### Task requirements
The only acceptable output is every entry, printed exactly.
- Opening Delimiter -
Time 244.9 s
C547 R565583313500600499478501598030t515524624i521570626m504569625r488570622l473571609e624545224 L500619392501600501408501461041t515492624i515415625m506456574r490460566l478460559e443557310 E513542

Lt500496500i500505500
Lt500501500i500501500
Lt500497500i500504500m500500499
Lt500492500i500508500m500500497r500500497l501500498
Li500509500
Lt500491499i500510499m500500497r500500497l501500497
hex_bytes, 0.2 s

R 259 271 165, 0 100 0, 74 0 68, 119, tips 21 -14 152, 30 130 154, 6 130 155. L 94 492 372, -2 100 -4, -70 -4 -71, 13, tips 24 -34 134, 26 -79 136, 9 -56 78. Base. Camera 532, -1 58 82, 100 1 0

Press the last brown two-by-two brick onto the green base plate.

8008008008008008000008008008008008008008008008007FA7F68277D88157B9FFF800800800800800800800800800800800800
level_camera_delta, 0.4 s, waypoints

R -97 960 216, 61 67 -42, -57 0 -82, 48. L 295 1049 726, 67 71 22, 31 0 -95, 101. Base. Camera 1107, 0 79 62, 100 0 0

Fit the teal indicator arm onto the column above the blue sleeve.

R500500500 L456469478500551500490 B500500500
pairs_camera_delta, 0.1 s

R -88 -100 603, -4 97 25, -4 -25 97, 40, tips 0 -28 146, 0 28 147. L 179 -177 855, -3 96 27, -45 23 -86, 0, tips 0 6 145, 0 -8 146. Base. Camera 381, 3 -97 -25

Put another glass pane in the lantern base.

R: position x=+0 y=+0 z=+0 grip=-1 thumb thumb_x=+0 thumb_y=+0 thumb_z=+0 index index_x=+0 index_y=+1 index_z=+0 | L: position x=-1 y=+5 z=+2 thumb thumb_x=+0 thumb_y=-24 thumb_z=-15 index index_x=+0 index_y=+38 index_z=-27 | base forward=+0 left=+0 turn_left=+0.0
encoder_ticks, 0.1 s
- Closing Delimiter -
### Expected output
Time 244.9 s
C547 R565583313500600499478501598030t515524624i521570626m504569625r488570622l473571609e624545224 L500619392501600501408501461041t515492624i515415625m506456574r490460566l478460559e443557310 E513542

Lt500496500i500505500
Lt500501500i500501500
Lt500497500i500504500m500500499
Lt500492500i500508500m500500497r500500497l501500498
Li500509500
Lt500491499i500510499m500500497r500500497l501500497
hex_bytes, 0.2 s

R 259 271 165, 0 100 0, 74 0 68, 119, tips 21 -14 152, 30 130 154, 6 130 155. L 94 492 372, -2 100 -4, -70 -4 -71, 13, tips 24 -34 134, 26 -79 136, 9 -56 78. Base. Camera 532, -1 58 82, 100 1 0

Press the last brown two-by-two brick onto the green base plate.

8008008008008008000008008008008008008008008008007FA7F68277D88157B9FFF800800800800800800800800800800800800
level_camera_delta, 0.4 s, waypoints

R -97 960 216, 61 67 -42, -57 0 -82, 48. L 295 1049 726, 67 71 22, 31 0 -95, 101. Base. Camera 1107, 0 79 62, 100 0 0

Fit the teal indicator arm onto the column above the blue sleeve.

R500500500 L456469478500551500490 B500500500
pairs_camera_delta, 0.1 s

R -88 -100 603, -4 97 25, -4 -25 97, 40, tips 0 -28 146, 0 28 147. L 179 -177 855, -3 96 27, -45 23 -86, 0, tips 0 6 145, 0 -8 146. Base. Camera 381, 3 -97 -25

Put another glass pane in the lantern base.

R: position x=+0 y=+0 z=+0 grip=-1 thumb thumb_x=+0 thumb_y=+0 thumb_z=+0 index index_x=+0 index_y=+1 index_z=+0 | L: position x=-1 y=+5 z=+2 thumb thumb_x=+0 thumb_y=-24 thumb_z=-15 index index_x=+0 index_y=+38 index_z=-27 | base forward=+0 left=+0 turn_left=+0.0
encoder_ticks, 0.1 s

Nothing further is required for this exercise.